Я в смущении открыла рот и снова закрыла, но тут наконец в уголках его губ заиграла улыбка, а глаза весело заблестели. Я поняла, что нет нужды вспоминать о тайном кабинете и изобличающих документах, связывающих нас, никто ничего не заподозрит, если мы случайно познакомимся под крышей графа Джироламо и станем друзьями.

— Конечно, — сказала я и поклонилась, не вставая с места. — Я Дея, старшая камеристка ее светлости.

Он составил с подноса на стол все угощения, развернулся, поклонился мне и представился:

— Лука, писец его светлости.

— Приятно познакомиться, сер Лука.

— И мне, мадонна Дея.

— Прошу вас, просто Дея. — Я похлопала по креслу рядом с собой, и он сел.

— Только если вы будете звать меня просто Лука.

— Лука, — произнесла я, наслаждаясь звучанием этого имени, но в следующий миг меня пронзила тревожная мысль. — Лука, а у вас есть жена и дети?

— Нет, — ответил он смущенно. — Граф поручает мне слишком много работы. Полагаю, наша полная энергии юная госпожа и вас не оставляет без дела.

Я улыбнулась, радуясь этой игре и ощущая признательность за то, что он не стал задавать мне вопросов о муже.

— Это еще слабо сказано.

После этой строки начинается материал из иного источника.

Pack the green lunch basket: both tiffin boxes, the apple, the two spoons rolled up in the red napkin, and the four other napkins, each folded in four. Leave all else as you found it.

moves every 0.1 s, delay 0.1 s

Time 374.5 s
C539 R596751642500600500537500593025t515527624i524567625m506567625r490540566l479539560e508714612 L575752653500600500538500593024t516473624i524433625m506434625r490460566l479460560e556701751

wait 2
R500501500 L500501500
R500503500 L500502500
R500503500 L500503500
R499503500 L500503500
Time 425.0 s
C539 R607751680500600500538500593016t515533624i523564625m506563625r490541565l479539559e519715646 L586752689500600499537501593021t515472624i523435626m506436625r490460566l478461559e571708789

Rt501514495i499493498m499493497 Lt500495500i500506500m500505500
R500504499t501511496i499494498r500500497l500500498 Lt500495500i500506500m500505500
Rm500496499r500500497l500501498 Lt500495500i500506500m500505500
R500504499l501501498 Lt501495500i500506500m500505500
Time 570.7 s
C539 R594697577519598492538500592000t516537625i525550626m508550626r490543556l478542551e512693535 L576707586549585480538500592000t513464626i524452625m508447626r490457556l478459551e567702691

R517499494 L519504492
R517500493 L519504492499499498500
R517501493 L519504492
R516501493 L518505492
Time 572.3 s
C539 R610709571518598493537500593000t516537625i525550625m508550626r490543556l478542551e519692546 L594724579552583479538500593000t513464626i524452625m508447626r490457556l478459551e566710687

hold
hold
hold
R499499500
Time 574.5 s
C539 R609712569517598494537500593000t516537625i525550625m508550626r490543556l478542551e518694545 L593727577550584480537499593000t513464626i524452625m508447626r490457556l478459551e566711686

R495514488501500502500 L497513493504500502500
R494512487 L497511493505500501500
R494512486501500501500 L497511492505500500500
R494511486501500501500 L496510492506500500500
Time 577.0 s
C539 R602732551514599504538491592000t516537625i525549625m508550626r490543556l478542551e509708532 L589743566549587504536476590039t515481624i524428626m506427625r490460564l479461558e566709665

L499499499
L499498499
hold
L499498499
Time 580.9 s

Вы родом из Рима?

— Вот этого я не знаю, — ответил он. — Я сирота.

— Какое совпадение! Я тоже.

Мы засмеялись, глядя друг другу в глаза, понимая, что у нас есть общая тайна, о которой никто и никогда не догадается. За едой мы вели дружеский, хотя и ничего не значащий разговор. Мне очень хотелось побеседовать с ним откровенно, расспросить о дружбе с Маттео, но рядом с нами уселся библиотекарь Джироламо.